Abstract

Objective: Carnitine has been demonstrated in several uncontrolled clinical trials over the past decade to have beneficial effects on semen quality in patients with idiopathic male-factor etiologies. The goal of our study was to determine the efficacy of L-carnitine therapy on semen quality in selected cases of male infertility. Design: Subjects were randomized to therapy or placebo in a double blind crossover trial in a University based tertiary referral center. Materials/Methods: One hundred patients were randomized with male infertility using the following criteria: age (range: 20–40 yr.), infertility duration >2 yr., and 3 baseline semen analysis, each demonstrating the following characteristics: concentration 10–20 × 106/mL; percent motility 10–30%; forward progression <15%; abnormal morphological forms (WHO, 1999) <70%; curvilinear velocity 10–30/sec (normal >50/sec); and, linearity <4 (normal >5). Patients were submitted to a therapy of L-carnitine 2g/day or placebo. All subjects had an initial 2 months run-in period and then randomized to 2 months of carnitine or placebo. Next, both groups had 2 months washout and then crossed over to either placebo or carnitine for 2 months with 2 additional months of follow-up. Results: Eighty-six patients completed the trial. A statistically significant improvement in semen quality, compared to the placebo, was seen after the L-carnitine therapy in sperm concentration (P = 0.01), percentage motility (P = 0.04), and forward sperm progression (P = 0.05).

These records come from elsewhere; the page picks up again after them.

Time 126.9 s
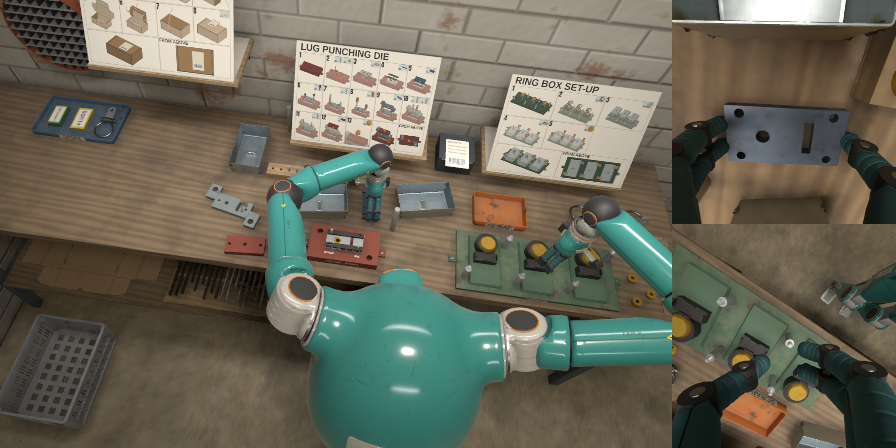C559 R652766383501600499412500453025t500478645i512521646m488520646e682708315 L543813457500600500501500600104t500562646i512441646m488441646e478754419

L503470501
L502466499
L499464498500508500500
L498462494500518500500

The increase in forward sperm progression was more significant in patients with severe oligo-asthenospermia, <5 × 106 forward motile sperm/ejaculate or <2 × 106 forward motile sperm/mL (P = 0.03, and 0.02, respectively). Conclusions: This is the first report of a double blind placebo-controlled study using L-carnitine in the therapy of patients with male infertility. We demonstrated that L-carnitine supplementation significantly improves two of the most important sperm parameters: concentration and motility. In addition, it also improves these parameters in patients with severe oligo-asthenospermia. Future trials will evaluate its efficacy on pregnancy outcome. Supported by: None.